Weekly/Monthly hard drive images are likely a good idea also.

:.:.:

Also stock pile old hardware for it. Trying keeping a few functional ATA hard drives on hand, spare PCI cards if you need them. In all honesty have 1 or 2 computers that can serve as drop in replacements on failure is likely a good idea.

We don't have extra parts, but the service team does and the machines themselves are getting hard to come by. I tried shopping for a computer with more than one PCI slot recently, and spent days just trying to figure out what is in computers from Lenovo, HP and DELL. That is not an important spec to list anymore.

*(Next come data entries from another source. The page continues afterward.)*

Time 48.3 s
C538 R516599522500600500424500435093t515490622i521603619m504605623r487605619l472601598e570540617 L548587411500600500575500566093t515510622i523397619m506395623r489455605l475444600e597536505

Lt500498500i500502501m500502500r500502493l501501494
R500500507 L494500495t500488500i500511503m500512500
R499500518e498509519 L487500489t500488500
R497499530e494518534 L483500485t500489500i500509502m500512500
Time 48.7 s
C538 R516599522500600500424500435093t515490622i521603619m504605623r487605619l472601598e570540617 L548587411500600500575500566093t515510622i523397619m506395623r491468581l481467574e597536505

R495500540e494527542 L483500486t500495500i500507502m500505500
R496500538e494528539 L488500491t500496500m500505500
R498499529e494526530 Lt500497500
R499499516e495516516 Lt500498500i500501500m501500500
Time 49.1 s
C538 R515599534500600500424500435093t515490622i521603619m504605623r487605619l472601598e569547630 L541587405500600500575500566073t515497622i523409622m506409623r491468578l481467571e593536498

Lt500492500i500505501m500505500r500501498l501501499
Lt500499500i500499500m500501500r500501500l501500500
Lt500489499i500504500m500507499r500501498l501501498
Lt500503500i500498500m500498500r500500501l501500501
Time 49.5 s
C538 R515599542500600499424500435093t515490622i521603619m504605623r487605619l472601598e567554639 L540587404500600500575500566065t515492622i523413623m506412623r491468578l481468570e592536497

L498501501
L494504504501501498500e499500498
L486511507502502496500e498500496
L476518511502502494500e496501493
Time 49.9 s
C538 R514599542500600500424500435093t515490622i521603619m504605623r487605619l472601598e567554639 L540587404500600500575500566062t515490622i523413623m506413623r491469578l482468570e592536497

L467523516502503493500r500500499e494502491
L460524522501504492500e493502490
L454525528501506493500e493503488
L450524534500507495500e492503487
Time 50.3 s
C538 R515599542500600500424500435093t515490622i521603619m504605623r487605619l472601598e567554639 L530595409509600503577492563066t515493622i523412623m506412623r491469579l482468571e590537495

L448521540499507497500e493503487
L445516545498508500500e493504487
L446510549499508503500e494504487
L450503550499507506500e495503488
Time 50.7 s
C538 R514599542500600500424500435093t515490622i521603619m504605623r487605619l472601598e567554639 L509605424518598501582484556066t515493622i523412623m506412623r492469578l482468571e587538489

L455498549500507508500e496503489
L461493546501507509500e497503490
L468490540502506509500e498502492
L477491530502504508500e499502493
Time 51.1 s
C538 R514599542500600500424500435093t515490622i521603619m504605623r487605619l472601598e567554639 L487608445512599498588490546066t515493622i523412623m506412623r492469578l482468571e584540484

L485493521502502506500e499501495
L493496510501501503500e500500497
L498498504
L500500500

I will do the math with my boss; a duplicate machine might be a good idea while they are still around.

A possible solution:

- Block all machines from accessing the web, let them access only the intranet;

- Install a lightweight VM with a browser on every machine and use this to access the Internet (for e.g. you could use a VM with a small Linux distro only for browsing the net).

The second solution is probably a good compromise. This will let you browse the Internet if necessary without compromising the physical machine security.

It should be possible that on the same physical machine to allow external network access for a VM and block the other apps from accessing the Internet. You can probably do it from the firewall or use a separate IP for the VM and block all IPs from your router except the IPs of the VMs.

The VM should be used only for browsing the internet.

keep them non networked, if you are really afraid of xp without support
I would recommend an air gap, disabling autorun, removing the CD hardware, and any hardware used to connect to the internet. You could also remove any other hardware and uninstall the drivers you don't need such as a webcam.